Independents and a base enthusiasm edge are providing the difference. While 59% and 48% represent the percentage of all Americans interested in each convention, there is both an enthusiasm gap among the bases (79% of Dems compared with 70% of Reps) as well as a gap in enthusiasm among independents, who are more interested in the Democratic convention by 12 points.

Another key finding in Pew’s survey, Clinton supporters are highly interested in her convention speech. What she says and how she handles the moment should have a significant impact on some of her supporters who have been slow to support Obama. As the findings show, her supporters still care more about what she has to say than what the party’s nominee does.

Though Pew didn’t ask this question, I’d suspect many of Hillary’s supporters will be paying attention to Bill for “the real clues” as to how the Clintons feel. If Hillary gives a warm, embracing speech but Bill is tepid in his support, that’s the kind of thing that her voters may well see as “she’s being the consummate professional, he’s signaling us about what they really feel about this guy.”

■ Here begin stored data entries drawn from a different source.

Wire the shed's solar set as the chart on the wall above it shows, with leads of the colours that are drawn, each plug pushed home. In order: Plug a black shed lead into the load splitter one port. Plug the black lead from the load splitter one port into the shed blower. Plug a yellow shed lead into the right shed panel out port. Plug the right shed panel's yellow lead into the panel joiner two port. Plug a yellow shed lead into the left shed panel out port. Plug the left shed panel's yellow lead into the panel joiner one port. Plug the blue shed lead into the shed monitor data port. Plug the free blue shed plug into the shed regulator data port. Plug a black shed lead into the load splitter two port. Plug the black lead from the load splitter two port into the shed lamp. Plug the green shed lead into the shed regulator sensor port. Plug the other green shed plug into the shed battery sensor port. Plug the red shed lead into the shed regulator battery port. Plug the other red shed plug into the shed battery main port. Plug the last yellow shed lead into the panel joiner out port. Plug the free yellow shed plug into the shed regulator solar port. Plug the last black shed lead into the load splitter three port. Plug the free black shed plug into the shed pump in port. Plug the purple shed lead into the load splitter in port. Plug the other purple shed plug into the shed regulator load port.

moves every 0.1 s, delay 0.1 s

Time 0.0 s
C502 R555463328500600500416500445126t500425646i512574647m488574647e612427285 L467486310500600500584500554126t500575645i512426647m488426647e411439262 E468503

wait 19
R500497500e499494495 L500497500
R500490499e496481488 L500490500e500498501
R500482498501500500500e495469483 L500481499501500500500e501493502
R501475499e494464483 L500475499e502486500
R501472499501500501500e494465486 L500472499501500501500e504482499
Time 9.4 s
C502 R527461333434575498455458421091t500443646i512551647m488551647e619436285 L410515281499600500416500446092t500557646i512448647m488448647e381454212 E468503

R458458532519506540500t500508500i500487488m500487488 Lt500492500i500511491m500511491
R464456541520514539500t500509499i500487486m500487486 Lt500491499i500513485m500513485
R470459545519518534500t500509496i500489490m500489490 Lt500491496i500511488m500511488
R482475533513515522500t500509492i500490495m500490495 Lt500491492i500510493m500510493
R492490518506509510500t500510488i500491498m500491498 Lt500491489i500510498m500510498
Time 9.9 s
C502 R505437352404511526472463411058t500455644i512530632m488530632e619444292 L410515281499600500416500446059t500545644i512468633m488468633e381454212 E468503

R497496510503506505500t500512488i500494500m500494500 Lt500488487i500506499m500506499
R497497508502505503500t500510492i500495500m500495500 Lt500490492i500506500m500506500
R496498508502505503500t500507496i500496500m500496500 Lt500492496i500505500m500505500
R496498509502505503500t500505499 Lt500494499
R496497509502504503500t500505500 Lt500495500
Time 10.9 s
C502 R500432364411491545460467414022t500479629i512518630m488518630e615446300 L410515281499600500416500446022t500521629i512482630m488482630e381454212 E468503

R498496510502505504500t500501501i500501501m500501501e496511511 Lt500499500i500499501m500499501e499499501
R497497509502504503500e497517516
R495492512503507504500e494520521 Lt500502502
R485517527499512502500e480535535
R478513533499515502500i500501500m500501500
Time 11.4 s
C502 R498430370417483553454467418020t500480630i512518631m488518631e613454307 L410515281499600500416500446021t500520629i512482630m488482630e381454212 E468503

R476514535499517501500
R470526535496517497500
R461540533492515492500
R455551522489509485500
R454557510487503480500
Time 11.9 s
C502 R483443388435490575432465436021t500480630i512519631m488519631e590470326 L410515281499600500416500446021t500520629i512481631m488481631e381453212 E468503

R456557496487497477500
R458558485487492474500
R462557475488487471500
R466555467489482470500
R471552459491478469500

FiveThirtyEight interest in the conventions will be higher this year too, since we’ll be covering them on location. I asked Nate what angles he thought we should pursue, and he said, “I dunno. Like, politics and stuff.” I’ll let him tell you more about that this weekend, but I will be looking specifically for firsthand information about the ground game for each side. We also seek free palatial accommodations with convenient access to the site, so if our loyal Colorado and Minnesota readers could make that happen for us, that’d be great.

Incidentally, and this isn’t worth a whole separate post, Obama may be holding off on the VP announcement – even though he acknowledges he’s decided – because right now he’s sitting in a sweet spot. The whole political press is hanging on every word and tea leaf while Obama hammers McCain for a gift-wrapped gaffe. From an Obama perspective, there’s not much downside. Though Halperin implies Obama doesn’t care about setting folks’ ringtones off in the middle of the night.

One additional gift-wrapped line for Tim Kaine, were it to be him: he would get to call himself “one of McCain’s many governors.”